9 min read

MB Chapter 9

It was only upon seeing his expression that Goiyo understood, belatedly, that she had never pushed Therio away before. Not once in all their years together.

That was simply how it had always been between them. It was Therio who had extended his hand first and asked to be friends; Therio who had declared his feelings and asked her to become something more; and Therio, too, who had changed his heart and poured his resentments out upon her. Goiyo had always been swept along in his wake, following wherever he wished to lead—her body, her heart, her very soul.

A lonely heart, unacquainted with love, is a fragile thing. It absorbs the emotions of others too easily. Consents to them too readily.

The result was this: Goiyo had gained a friend, then lost one. Gained a lover, then lost one. Gained happiness, then lost it.

Trampled beneath the passing footsteps of a giant moving back and forth, that tender heart had been laid so thoroughly to waste that not a single blade of grass remained—and now there was nothing left to do but pray for the end to come quickly.

Only then had words of refusal finally reached Goiyo's lips. Only after she had already surrendered her own life could she bring herself to refuse the one person in the world who claimed to cherish her. A wretched harvest—and yet, in its way, a willing one.

Goiyo had expected Therio to simply walk out of the drawing room. That was the only thing left for a proud knight to do, upon being told that things were finished between them.

"...Is this because of the Marquess?"

"What?"

But Therio's face had only gone darker; he looked neither wounded nor affronted. Rather than sweeping out, he raised something Goiyo had not thought to anticipate.

"I'm sorry—but earlier, I happened to see the marriage proposal letter from Bethelgius. I didn't mean to; it was purely by accident. But did the Marquess tell you to keep your distance from House Alte? Did he threaten you? What on earth did he say to you last night, that you're suddenly like this—just tell me!"

"What I'm doing has nothing to do with the Marquess. It's my own decision. And what does any of it have to do with Lord Alte?"

"Please, Goiyo. You're not—don't tell me you're actually considering marrying the Marquess in earnest?"

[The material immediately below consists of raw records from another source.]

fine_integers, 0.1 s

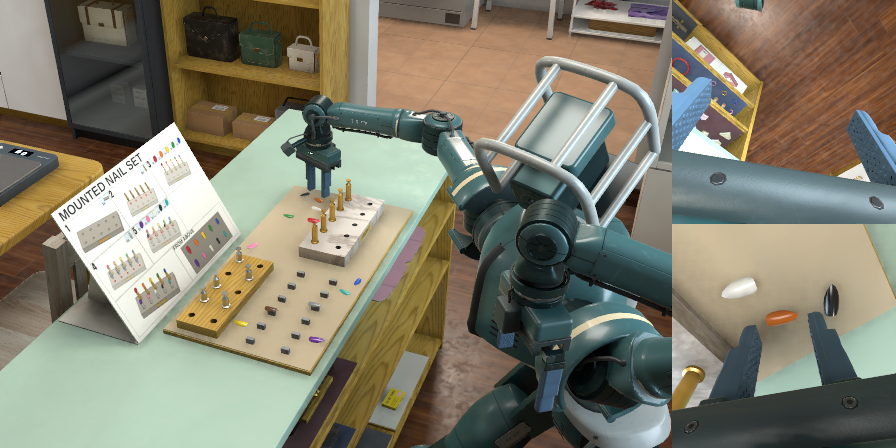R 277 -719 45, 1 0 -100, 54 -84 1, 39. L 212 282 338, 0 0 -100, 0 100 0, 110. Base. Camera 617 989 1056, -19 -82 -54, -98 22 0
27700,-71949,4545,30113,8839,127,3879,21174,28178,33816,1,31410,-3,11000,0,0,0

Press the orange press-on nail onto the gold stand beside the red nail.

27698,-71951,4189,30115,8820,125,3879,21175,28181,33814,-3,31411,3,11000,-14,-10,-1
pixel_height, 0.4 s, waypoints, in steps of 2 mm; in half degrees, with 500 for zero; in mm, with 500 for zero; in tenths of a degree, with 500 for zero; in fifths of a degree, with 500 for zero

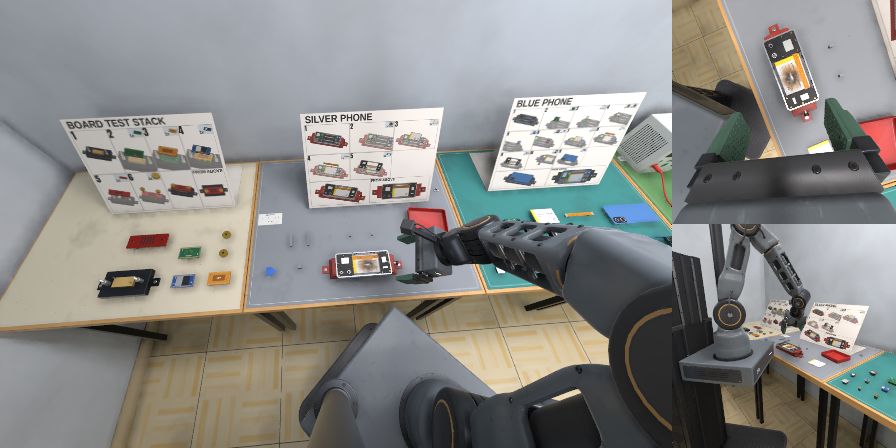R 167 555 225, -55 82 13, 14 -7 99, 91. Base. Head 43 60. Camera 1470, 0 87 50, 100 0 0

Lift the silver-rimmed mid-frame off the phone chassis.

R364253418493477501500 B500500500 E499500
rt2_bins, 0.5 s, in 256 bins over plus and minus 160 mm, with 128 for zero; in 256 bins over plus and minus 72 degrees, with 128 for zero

Therio closed his hand hard around the teacup before him. Goiyo watched a hairline fracture form along the handle and frowned. She found she had no desire, anymore, to compose her expression in front of him.

"Come to your senses, Goiyo. I don't know what the Marquess said to you, but he doesn't love you. You'd truly marry someone who doesn't love you?"

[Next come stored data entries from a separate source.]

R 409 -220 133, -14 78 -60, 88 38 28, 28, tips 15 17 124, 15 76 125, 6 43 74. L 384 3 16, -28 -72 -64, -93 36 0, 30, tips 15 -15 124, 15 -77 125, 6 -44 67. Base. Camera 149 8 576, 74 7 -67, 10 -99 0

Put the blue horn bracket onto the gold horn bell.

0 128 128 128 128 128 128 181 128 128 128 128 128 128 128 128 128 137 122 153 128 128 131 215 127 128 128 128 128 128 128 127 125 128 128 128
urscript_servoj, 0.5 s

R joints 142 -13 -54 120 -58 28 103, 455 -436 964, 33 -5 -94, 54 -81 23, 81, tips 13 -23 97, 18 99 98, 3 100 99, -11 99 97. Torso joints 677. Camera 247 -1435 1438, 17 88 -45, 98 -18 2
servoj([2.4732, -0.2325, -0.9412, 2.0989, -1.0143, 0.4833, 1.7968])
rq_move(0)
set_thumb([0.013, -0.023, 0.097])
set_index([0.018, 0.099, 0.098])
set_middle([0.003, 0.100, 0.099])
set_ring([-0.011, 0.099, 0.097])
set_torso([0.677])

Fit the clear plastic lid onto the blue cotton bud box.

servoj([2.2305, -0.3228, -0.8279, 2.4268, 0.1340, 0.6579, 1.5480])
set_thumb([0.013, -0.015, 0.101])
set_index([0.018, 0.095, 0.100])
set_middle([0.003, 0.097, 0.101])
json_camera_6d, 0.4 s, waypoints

"...I think it's time for you to leave. Please go."

"Don't you remember what your mother said? There's no way to find happiness in a political marriage!"

Therio's words snagged at her ankle as she rose from her seat. Her eyes went cool and flat.

"Your dream isn't something like that, Goiyo Rubiette!"

"How would you know?"

The question escaped her before she could think. Her composure had stripped away entirely—she had forgotten, somewhere along the way, even to maintain the distance of formal speech.

Her voice had begun to tremble of its own accord.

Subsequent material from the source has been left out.